The only true attributes of God are the negative ones. Negative attributes, too, by excluding the part of the field in which the thing to be designated is not contained, bring us nearer to the thing itself; though unlike positive attributes they do not designate any part of the thing itself. God cannot have positive attributes because he has no essence different from his existence for the attributes to designate, and surely no accidents. Negative attributes are of value in leading us to a knowledge of God, because in negation no plurality is involved. So when we have proved that there is a being beside these sensible and intelligible things, and we say he is existent, we mean that his non-existence is unthinkable. In the same way living means not dead; incorporeal is negative; eternal signifies not caused; powerful means not weak; wise—not ignorant; willing denotes that creation proceeds from him not by natural necessity like heat from fire or light from the sun, but with purpose and design and method. All attributes therefore are either derived from God's effects or, if they have reference to himself, are meant to exclude their opposites, i. e., are really negatives. This does not mean, however, that God is devoid of a quality which he might have, but in the sense in which we say a stone does not see, meaning that it does not pertain to the nature of the stone to see.[278]

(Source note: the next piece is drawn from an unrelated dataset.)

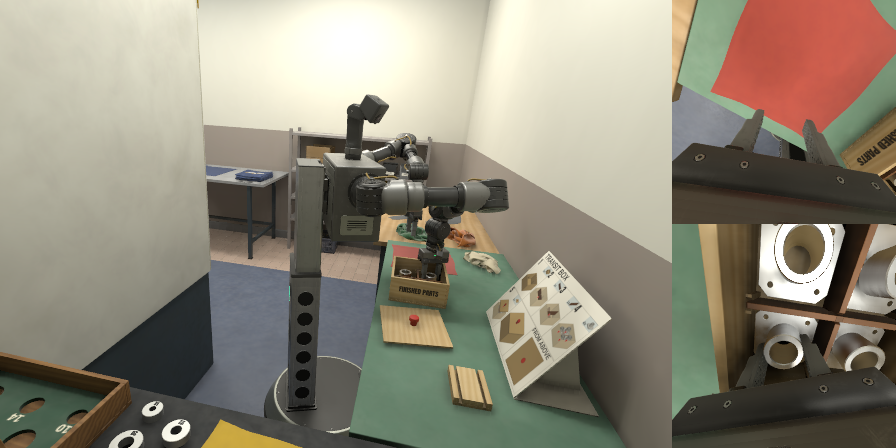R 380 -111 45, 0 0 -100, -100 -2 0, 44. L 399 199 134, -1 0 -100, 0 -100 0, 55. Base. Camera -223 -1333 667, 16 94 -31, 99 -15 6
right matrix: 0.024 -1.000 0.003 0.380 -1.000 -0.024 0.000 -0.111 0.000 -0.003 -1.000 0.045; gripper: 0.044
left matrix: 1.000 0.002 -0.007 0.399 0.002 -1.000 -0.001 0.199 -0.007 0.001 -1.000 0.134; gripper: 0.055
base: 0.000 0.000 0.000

All the names of God except the tetragrammaton designate his activities in the world. Jhvh alone is the real name of God, which belongs to him alone and is not derived from anything else. Its meaning is unknown. It denotes perhaps the idea of necessary existence. All the other so-called divine names used by the writers of talismans and charms are quite meaningless and absurd. The wonderful claims these people bespeak for them are not to be believed by any intelligent man.[279]
The above account of Maimonides's doctrine of attributes shows us that he followed the same line of thought as his predecessors. His treatment is more thorough and elaborate, and his requirements of the religionist more stringent. He does not even allow attributes of relation, which were admitted by Ibn Daud. Negative attributes and those taken from God's effects are the only expressions that may be applied to God. This is decidedly not a Jewish mode of conceiving of God, but it is not even Aristotelian. Aristotle has very little to say about God's attributes, it is true, but there seems no warrant in the little he does say for such an absolutely transcendental and agnostic conception as we find in Maimonides. To Aristotle God is pure form, thought thinking itself. In so far as he is thought we may suppose him to be similar in kind, though not in degree, to human thought. The only source of Maimonides's ideas is to be sought in Neo-Platonism, in the so-called Theology of Aristotle which, however, Maimonides never quotes. He need not have used it himself. He was a descendant of a long line of thinkers, Christian, Mohammedan and Jewish, in which this problem was looked at from a Neo-Platonic point of view; and the Theology of Aristotle had its share in forming the views of his predecessors. The idea of making God transcendent appealed to Maimonides, and he carried it to the limit. How he could combine such transcendence with Jewish prayer and ceremony it is hard to tell; but it would be a mistake to suppose that his philosophical deductions represented his last word on the subject. As in Philo so in Maimonides, his negative theology was only a means to a positive. Its purpose was to emphasize God's perfection. And in the admission, nay maintenance, of man's inability to understand God lies the solution of the problem we raised above. Prayer is answered, man is protected by divine Providence; and if we cannot understand how, it is because the matter is beyond our limited intellect.
Having discussed the existence and nature of God, our next problem is the existence of angels and their relation to the "Separate Intelligences" of the philosophers. In this matter, too, Ibn Daud anticipated Maimonides, though the latter is more elaborate in his exposition as well as criticism of the extreme philosophic view. He adopts as much of Aristotelian (or what he thought was Aristotelian) doctrine as is compatible in his mind with the Bible and subject to rigorous demonstration, and rejects the rest on philosophic as well as religious grounds.